Posted by Eliza, July 6th, 2015

IMG_2163If we are awake to these troubled times, filled with examples of humans’ inhumanity to humankind, we are shaken. We question human nature and, if we are people growing in spirit, our own natures. We look for ways to mend what is broken. We look for all the ways in which the tragic taking of lives DOES NOT tell the whole story, indeed CAN not.

Some people have gently questioned me about why we should care about animals when human beings suffer so, when human lives seem to mean so little and need so much. This is a very important question.

Volunteering at the reception desk of a local animal shelter, I am often witness to deep joy and unimaginable sorrow. People who come to adopt animals and leave with a new companion smile and receive the congratulations of the staff much like a newborn’s family leaving the hospital.

In another nearby room, too often people come to surrender beloved animal companions for a wide variety of reasons: illness or incapacity, moving, death of the owner, allergies. And all too often the reason is homelessness, poverty, or the lack of resources to take care of a medical condition. A few years ago, right after Veterans’ Day a tearful middle aged woman surrendered her two little dogs because she had lost her job and feared she would lose her home. She wanted to do the right thing for them. I later learned that she was a veteran.

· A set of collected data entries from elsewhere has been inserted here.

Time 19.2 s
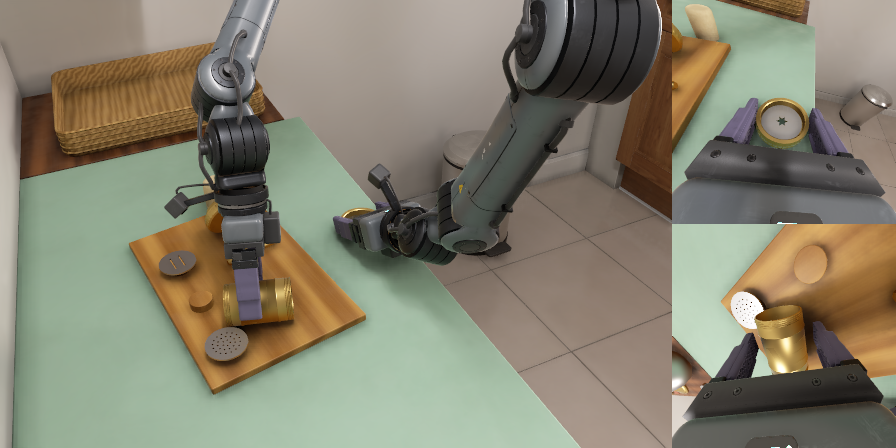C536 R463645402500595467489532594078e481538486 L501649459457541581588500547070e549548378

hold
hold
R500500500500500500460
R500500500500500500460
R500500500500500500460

All our lives intertwine and matter greatly; that animals offer connection and comfort, emotional nurture and healing to ALL people, or should. One more sign that something’s gone terribly wrong in the way people have access to basic needs is that animal companions are fast becoming a privilege reserved for those who can afford them. Those with limited means struggle to feed, get medical care for, and – all too often these days – house their companion animals.

The loss and the pain are mostly invisible, privately enacted in shelters across the city. We judge those who abandon their animal companions, and certainly some are irresponsible. Others suffer the shame that comes from not being able to give care to those they love. Compassion for their suffering calls us to act.

If you can, consider giving both human and cat and dog food to the your local food pantry this summer before you go on vacation. People experience food insecurity for their pets as well as for themselves. And you might consider donating to your local shelter to help cover their costs, including medical expenses.